Here are some of the typical techniques we use in learning how to change our thoughts in panic disorder.
- Thought diaries – Thought diaries are the first step in learning how to catch our unhelpful thoughts in Panic Disorder. One of the features of our day to day thinking is that our thoughts about our experiences are very automatic. This means that we don’t always notice that the thoughts has actually been there and told us what to think about our experience before it has disappeared. This is why people think that someone might think that being in a supermarket gives me a panic attack. In reality it is the person’s thoughts about being in a supermarket that gives them a panic attack. Catching thoughts using a thought diary is a simple way to begin noticing what the thoughts are, where we have them, and how they relate to our difficult emotions.
- Thought challenging – Once we have learned to catch our negative thoughts and began to understand how they can lead to difficult feelings for us, we can then begin testing out whether they are a realistic thought in relation to our experiences. So, if I think my increased breathing rate means I’m going to faint, and as yet, I’ve never actually fainted, then there is a high probability that my automatic thoughts are unrealistic. We can begin to challenge our thoughts by checking out the actual evidence for and against them. Or, we could look at the costs and benefits of believing the thoughts – do we need to think of an alternative, more helpful belief to explain our symptoms. Take a look at my articles of challenging negative thoughts for more information on this phase of treatment.
- Thought labelling – Another feature of our thinking is the tendency for us to sometimes adopt unhelpful thinking styles, in the form of biases, distortions and other logical errors. We all are prone to this at times. Thinking errors include things like catastrophisation, mind reading and fortune telling (you can read more about unhelpful thinking styles here) all contribute to emotional distress which may not be relevant to the situation we are in. Thought labelling is the act of understanding the thoughts and relating them to the unhelpful thinking styles. When we understand that we are using thought distortions and that they rarely give us an accurate view of the situation then we can make a decision to not respond to them.

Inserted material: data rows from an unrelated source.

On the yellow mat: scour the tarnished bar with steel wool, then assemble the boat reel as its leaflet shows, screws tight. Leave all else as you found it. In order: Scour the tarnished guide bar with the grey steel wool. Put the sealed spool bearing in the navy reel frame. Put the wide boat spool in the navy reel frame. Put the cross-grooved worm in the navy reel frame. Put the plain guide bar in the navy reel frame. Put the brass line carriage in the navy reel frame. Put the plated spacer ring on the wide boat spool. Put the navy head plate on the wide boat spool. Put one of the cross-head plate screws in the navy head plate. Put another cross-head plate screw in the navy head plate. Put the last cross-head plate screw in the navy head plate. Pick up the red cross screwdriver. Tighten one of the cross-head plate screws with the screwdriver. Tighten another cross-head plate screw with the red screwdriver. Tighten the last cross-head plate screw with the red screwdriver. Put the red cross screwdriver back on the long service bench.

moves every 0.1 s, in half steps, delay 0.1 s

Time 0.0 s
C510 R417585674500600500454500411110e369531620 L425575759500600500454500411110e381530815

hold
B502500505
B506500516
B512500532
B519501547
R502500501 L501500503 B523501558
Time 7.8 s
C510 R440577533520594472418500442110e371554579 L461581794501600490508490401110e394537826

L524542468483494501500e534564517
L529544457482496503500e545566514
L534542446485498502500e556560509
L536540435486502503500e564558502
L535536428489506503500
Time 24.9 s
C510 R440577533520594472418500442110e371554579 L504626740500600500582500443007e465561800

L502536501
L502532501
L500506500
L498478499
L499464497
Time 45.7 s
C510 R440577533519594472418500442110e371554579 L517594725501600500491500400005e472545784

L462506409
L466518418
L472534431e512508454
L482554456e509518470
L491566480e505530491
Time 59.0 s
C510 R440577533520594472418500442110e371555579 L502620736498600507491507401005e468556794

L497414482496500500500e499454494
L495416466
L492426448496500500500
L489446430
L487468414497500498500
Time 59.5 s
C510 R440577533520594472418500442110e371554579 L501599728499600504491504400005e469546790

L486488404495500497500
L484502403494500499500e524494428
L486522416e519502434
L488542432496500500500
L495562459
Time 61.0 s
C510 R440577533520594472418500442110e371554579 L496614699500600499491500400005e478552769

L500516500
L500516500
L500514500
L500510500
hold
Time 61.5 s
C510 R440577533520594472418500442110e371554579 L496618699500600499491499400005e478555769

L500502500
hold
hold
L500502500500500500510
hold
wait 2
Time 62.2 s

Once we have established that out thoughts in panic disorder are not necessarily giving us an accurate picture of our anxiety symptoms, and are in fact making them worse, we want to put this learning into action. This is where Behavioural Experiments come in.
A behavioural experiment is where we take our belief (which we have probably already modified a little through cognitive restructuring) and test out what happens when we change our behaviour in relation to it. So, if I have the belief that “I need to sit down when I panic or I might faint”, then we would test out what happens when we stay standing up when we have a panic attack.
Therapy for Panic Liverpool: Behavioural experiments are all about learning through experience. It’s one thing to “know” that we won’t faint, but to really believe it we need to experience it. Often this can be anxiety provoking to begin with and that’s to be expected, but using the techniques of CBT, we can get you to a point where you feel safe and ready enough to experiment with all of the unhelpful beliefs and behaviours which keep your panic attacks going.